Autoencoder-based Optimization of Multi-user Molecule Mixture Communication Systems

TL;DR

This paper presents an autoencoder-based approach for optimizing multi-user molecular communication systems, enabling reliable, end-to-end design even with unknown or changing channels, and accounting for user priorities.

Contribution

The paper introduces a novel autoencoder scheme for multi-user molecular communication, improving performance and adaptability over existing methods.

Findings

Lower symbol error rates compared to baseline in single-user scenarios.

Reliable communication in unknown or changing channels.

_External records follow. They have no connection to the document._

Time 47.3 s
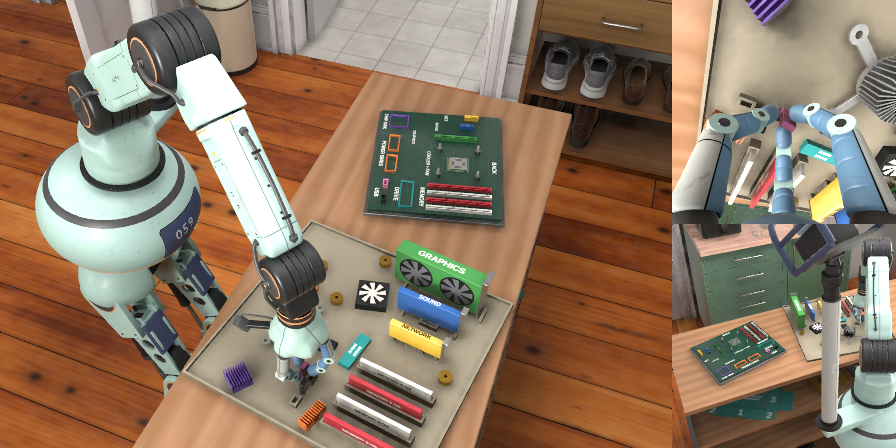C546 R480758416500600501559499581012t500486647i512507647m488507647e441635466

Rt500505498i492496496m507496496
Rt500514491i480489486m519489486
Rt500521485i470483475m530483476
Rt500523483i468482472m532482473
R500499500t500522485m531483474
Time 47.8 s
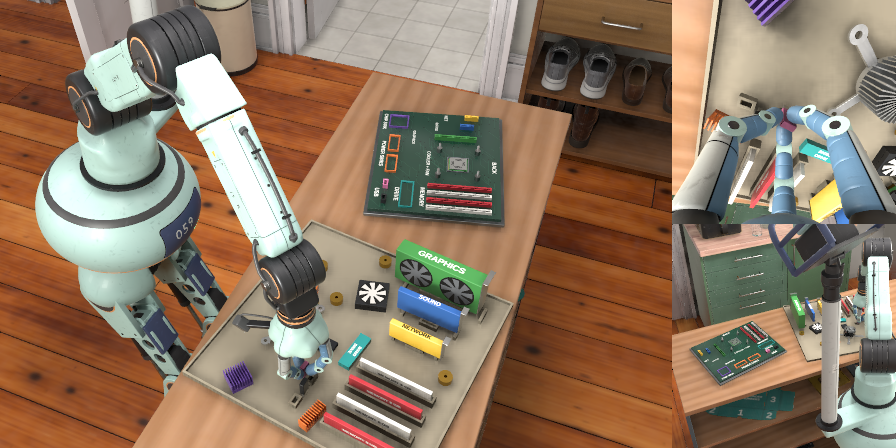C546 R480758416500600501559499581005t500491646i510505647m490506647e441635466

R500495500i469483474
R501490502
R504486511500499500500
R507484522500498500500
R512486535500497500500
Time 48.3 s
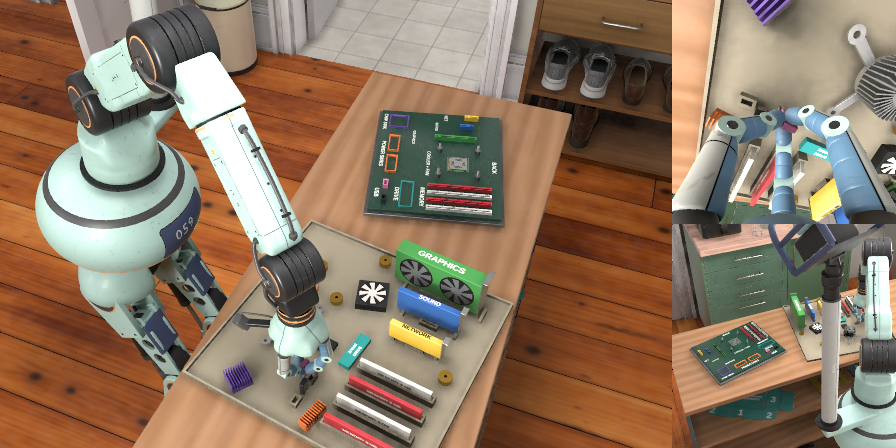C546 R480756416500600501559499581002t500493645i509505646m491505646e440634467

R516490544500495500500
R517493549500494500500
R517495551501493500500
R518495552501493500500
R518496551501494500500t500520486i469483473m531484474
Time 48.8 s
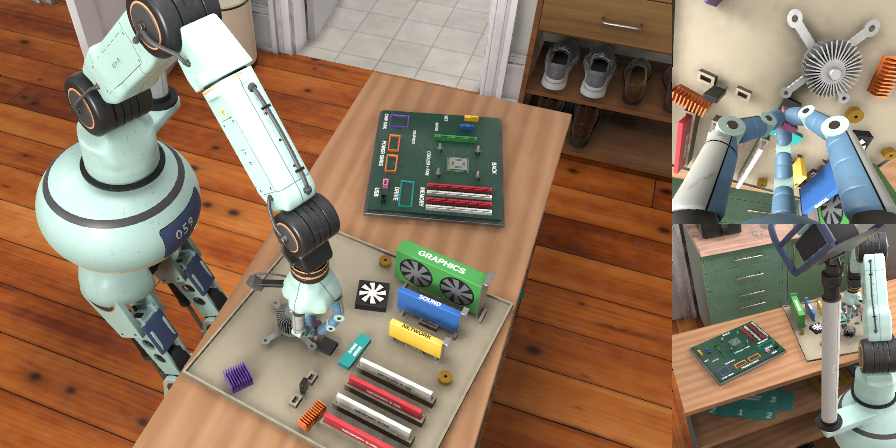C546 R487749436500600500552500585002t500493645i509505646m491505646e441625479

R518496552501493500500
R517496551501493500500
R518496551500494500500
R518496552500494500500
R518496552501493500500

Ability to prioritize users in multi-access scenarios.

Abstract

In this paper, we introduce an autoencoder (AE)-based scheme for end-to-end optimization of a multi-user molecule mixture communication system. In the proposed scheme, each transmitter leverages an encoder network that maps the user symbol to a molecule mixture. The mixtures then propagate through the channel to the receiver, which samples the channel using a non-linear, cross-reactive sensor array. A decoder network then estimates the symbol transmitted by each user based on the sensor observations. The proposed scheme achieves, for a given signal-to-noise ratio, lower symbol error rates than a baseline scheme from the literature in a single-user setting with full channel state information. We additionally demonstrate that the proposed AE-based scheme allows reliable communication when the channel is unknown or changing. Finally, we show that for multiple access the system can account for different user priorities. In summary, the proposed AE-based scheme enables end-to-end system optimization in complex scenarios unsuitable for analytical treatment and thereby brings molecular communication systems closer to real-world deployment.